Executive Vice President Tallman Trask said his direct involvement with Dining ended last year.

“I never liked the fee agreement, but the student leaders wouldn’t accept anything else,” he wrote in a Thursday e-mail.

But if there was an understanding between administrators and students, the current leaders tasked with reducing the deficit said they were not aware of its specifics.

Moneta, who was not involved in Dining before June, said he was not aware of a formal agreement between administrators and students. He added that he had not received any records of an agreement from Dawkins, who currently serves as the executive vice chancellor for administration at Rutgers University’s Newark campus.
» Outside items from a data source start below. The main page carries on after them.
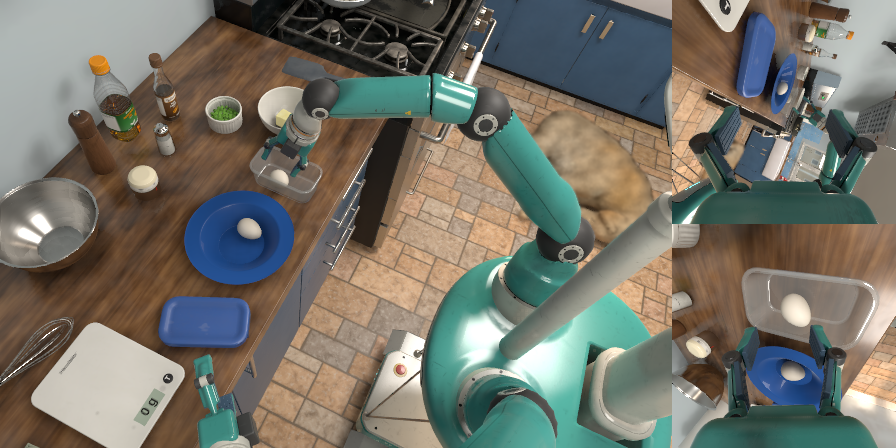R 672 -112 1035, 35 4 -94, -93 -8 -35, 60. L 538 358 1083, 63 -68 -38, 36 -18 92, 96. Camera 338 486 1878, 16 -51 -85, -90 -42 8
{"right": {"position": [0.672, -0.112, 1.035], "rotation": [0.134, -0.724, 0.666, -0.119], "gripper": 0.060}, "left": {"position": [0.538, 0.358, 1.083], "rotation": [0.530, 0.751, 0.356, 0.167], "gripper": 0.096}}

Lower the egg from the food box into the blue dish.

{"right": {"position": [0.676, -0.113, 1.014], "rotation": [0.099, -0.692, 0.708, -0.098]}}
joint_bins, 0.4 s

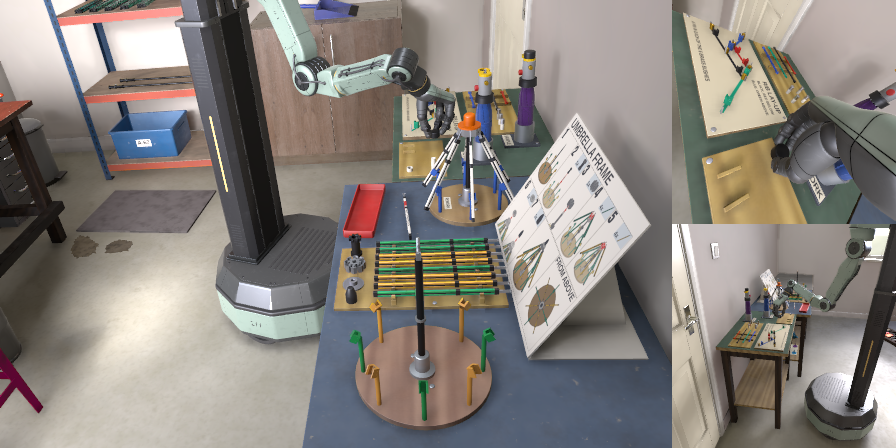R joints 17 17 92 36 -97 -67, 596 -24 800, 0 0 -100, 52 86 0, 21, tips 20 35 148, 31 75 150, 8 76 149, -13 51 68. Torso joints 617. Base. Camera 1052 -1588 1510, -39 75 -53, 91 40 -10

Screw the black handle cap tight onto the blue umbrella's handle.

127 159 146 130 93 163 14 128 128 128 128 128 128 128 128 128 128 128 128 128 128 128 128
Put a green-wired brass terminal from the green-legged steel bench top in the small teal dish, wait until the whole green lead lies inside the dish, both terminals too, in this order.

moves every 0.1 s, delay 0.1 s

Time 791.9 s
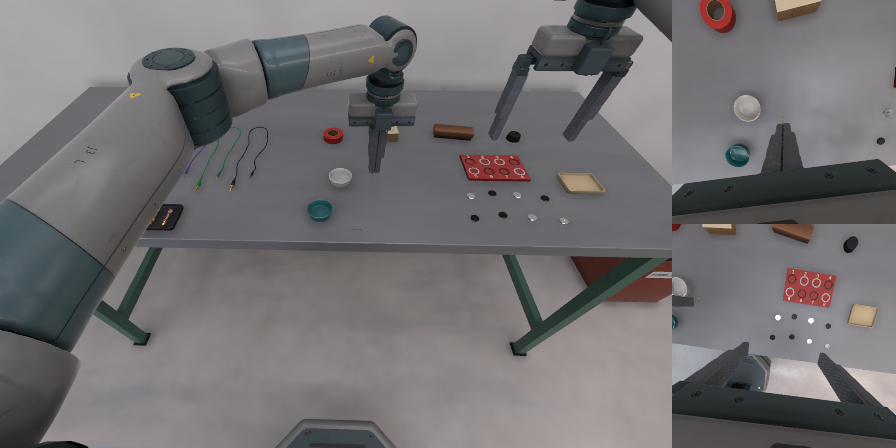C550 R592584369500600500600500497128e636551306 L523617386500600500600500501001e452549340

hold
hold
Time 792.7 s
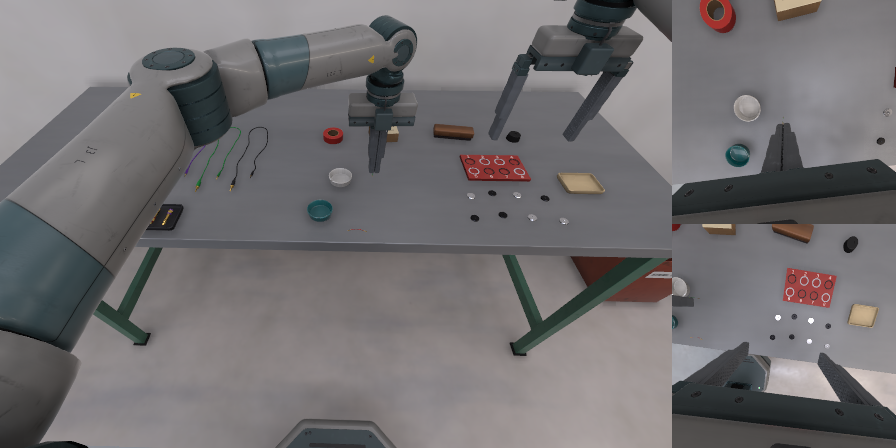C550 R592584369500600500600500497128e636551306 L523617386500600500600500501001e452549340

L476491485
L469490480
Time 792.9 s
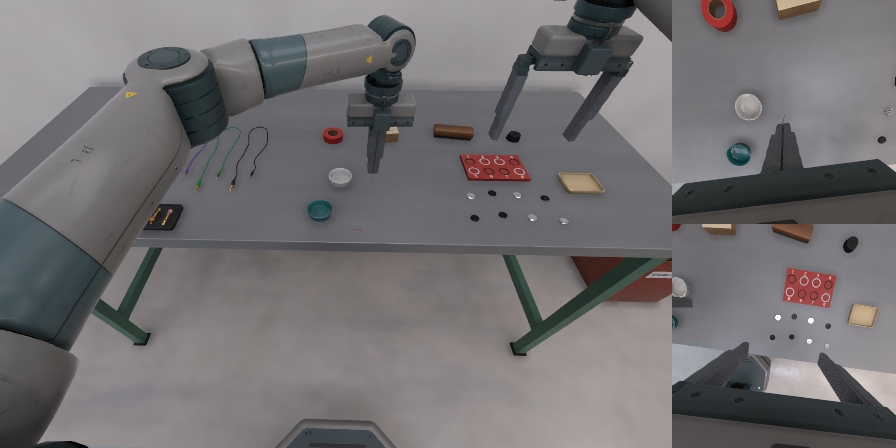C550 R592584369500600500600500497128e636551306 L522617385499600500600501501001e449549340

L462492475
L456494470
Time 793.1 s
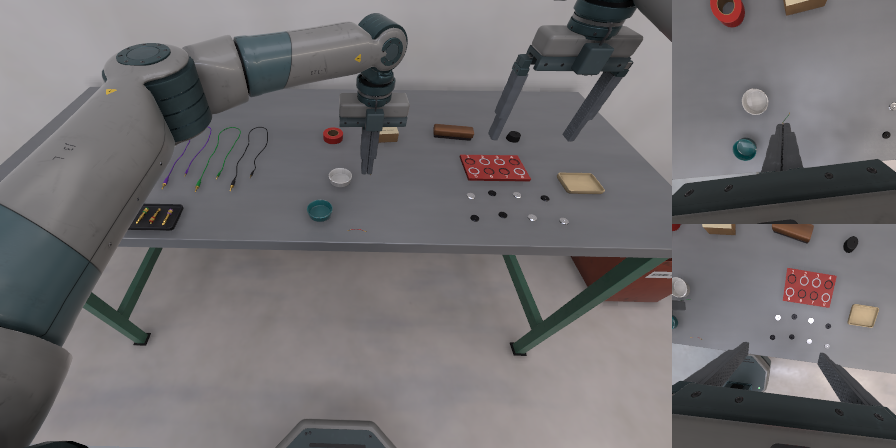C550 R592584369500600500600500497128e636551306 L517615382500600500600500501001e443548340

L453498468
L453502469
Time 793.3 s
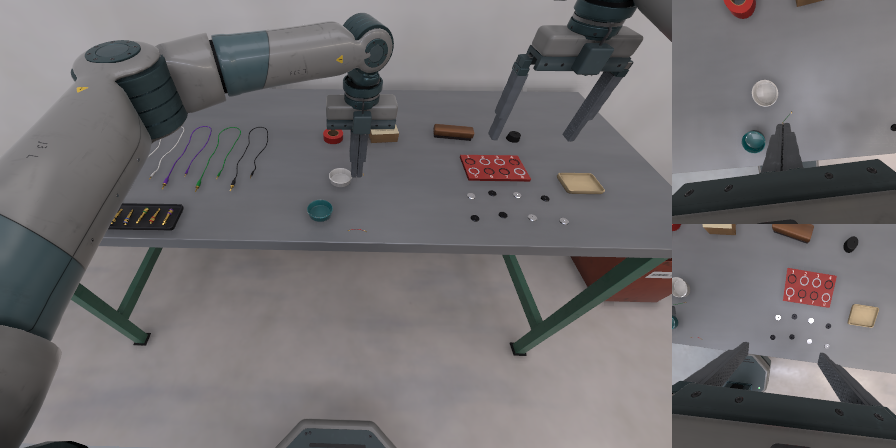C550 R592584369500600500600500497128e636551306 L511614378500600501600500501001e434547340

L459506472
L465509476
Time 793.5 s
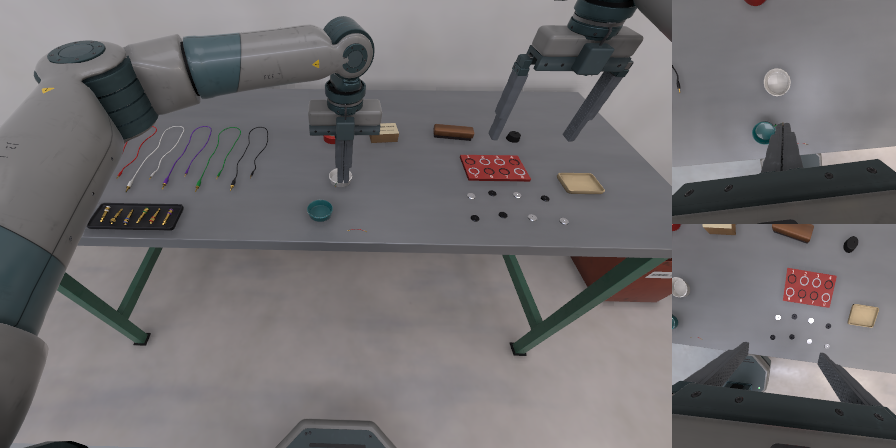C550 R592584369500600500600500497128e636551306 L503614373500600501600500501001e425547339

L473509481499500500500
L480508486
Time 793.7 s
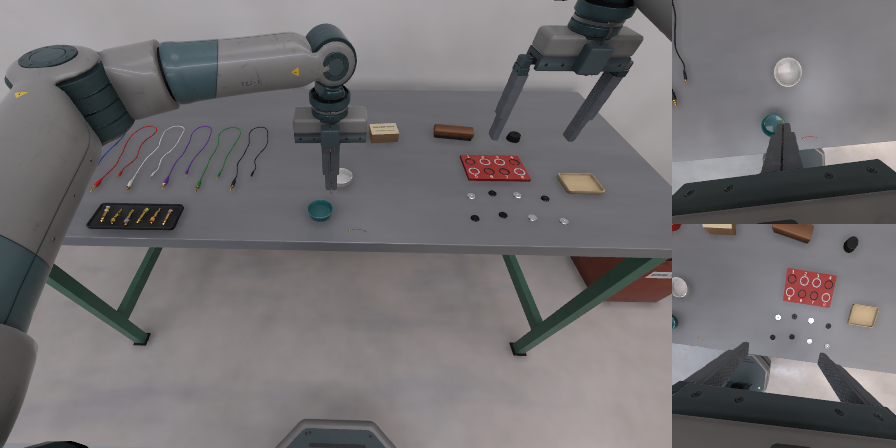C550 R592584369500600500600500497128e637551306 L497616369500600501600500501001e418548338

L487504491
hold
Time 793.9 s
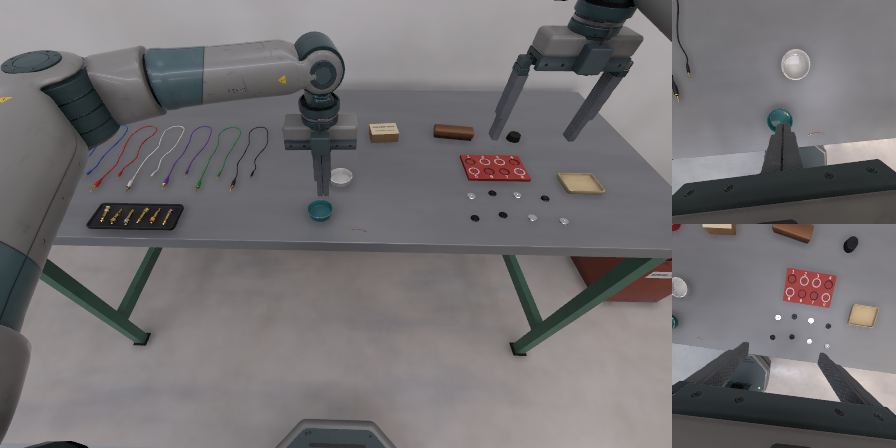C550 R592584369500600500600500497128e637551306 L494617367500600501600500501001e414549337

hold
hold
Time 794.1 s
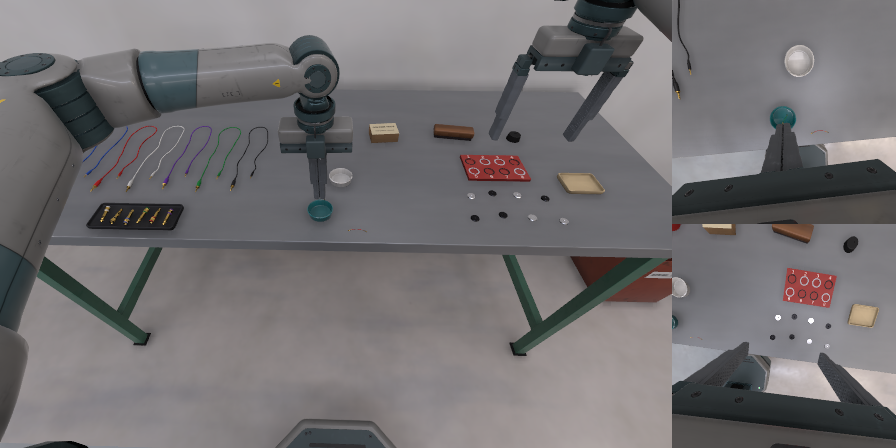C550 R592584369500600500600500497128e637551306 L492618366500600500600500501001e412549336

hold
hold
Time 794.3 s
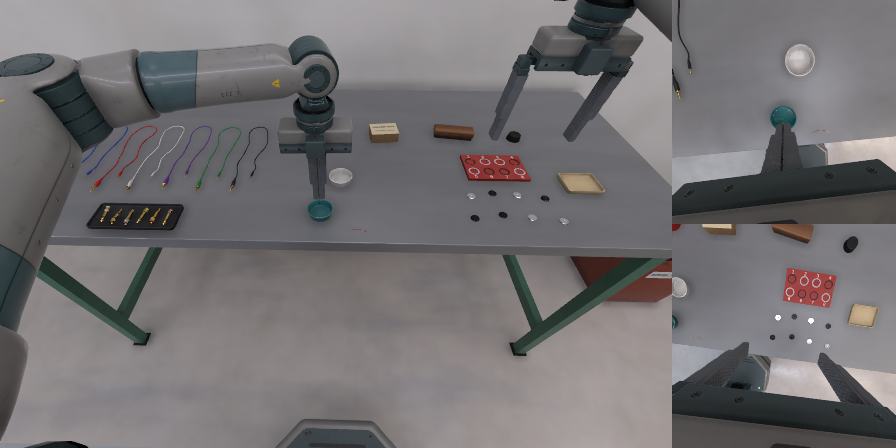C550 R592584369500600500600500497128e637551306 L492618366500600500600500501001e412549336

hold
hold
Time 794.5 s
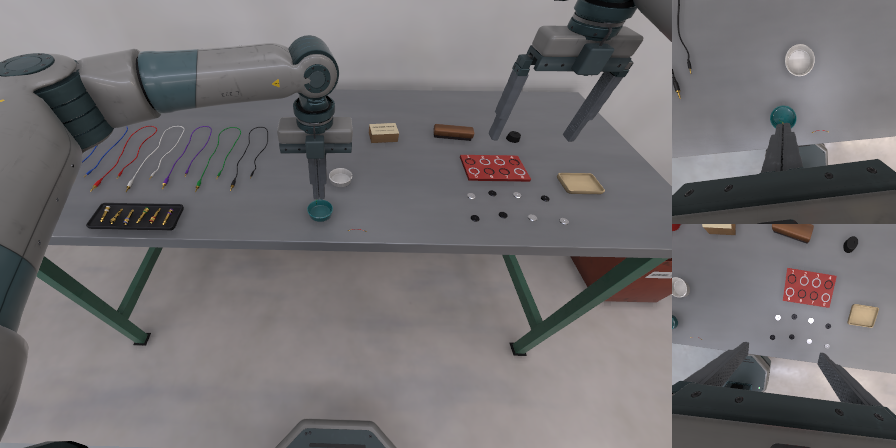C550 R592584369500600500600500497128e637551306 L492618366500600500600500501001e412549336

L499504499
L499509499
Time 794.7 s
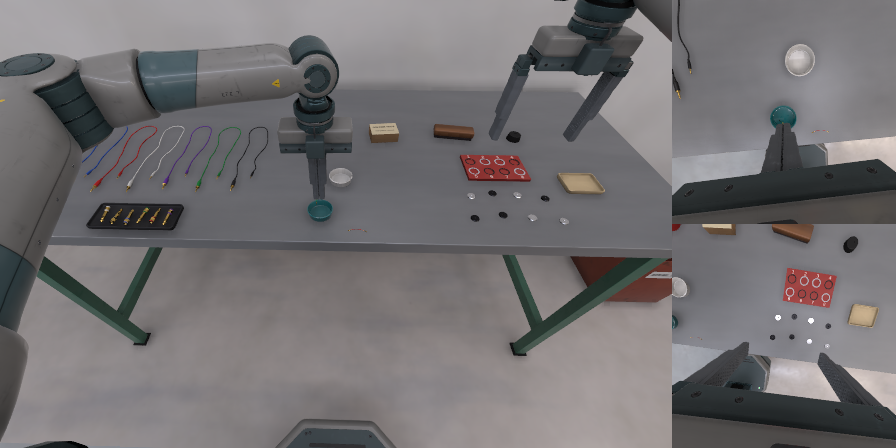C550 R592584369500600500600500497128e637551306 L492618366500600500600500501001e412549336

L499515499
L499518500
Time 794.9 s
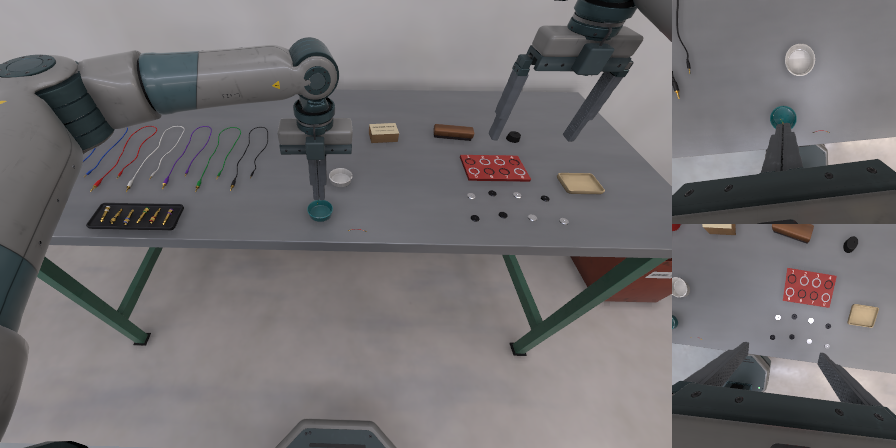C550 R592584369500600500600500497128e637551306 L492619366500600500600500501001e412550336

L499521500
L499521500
Director of Dining Services Jim Wulforst, who was present in the meetings last year, said he had received DSG’s list of stipulations but “couldn’t tell you who said it or when it was said.”

“I don’t know if we ever said the fee would go back to $19.50 [after one year]. I don’t remember us ever having that discussion,” Wulforst said.

Moneta said even if a formal agreement had been made, it might not have made a difference in extending the fee for upcoming years.

Although he was aware of DSG’s intentions, Dawkins said eliminating the fee after one year had always been “a long shot.”

Last year, Dawkins said he considered a number of structural changes to make on-campus eateries more attractive to students, which made the financial impact of long-term policy decisions difficult to predict.

But with the change in leadership, plans proposed last year to evaluate and reform eateries were “thrown out,” Lefevre noted.

Moneta said this year’s increase cut the dining deficit approximately in half, adding that other measures, including eliminating faculty and staff discounts, will likely cover the rest of the deficit. Wulforst added that revenue has increased by 10 to 12 percent this year.

Just the beginning?

Ultimately, all campus leaders are working toward the same end—to improve the University dining experience, though their ideas to reach that goal may differ, Schork said.

“If you eliminate the fee, you eliminate resources that will ultimately be used to improve dining,” Schork said. “I’m not sure if I agree that students should be financing [the deficit], but if you look at things from a pure financial balance sheet perspective, I understand where [Student Affairs] is coming from.”

Student representatives from organizations like DSG will continue to meet monthly with administrators to create a strategic dining plan.

Although Moneta expressed his intention to continue the fee, the Board of Trustees has the final say in May 2011.

“I would like nothing more than to see that fee eliminated before I graduate, but... if that’s just not possible, I plan to create a comprehensive strategy on how to phase out that dining fee,” Lefevre said.

He added that he may have to work with the Board rather than Student Affairs. He said accepting the fee increase as definite is premature and nothing will be decided until next year.

“It seems that Dr. Moneta has been forthcoming about the dining budget and is generally open to some responsible changes for dining operation, but the proof is in the pudding,” Lefevre said. “We’ll see in May where we end up, and that will be the moment when we see whether this has been a real negotiation or whether it’s been a sham.”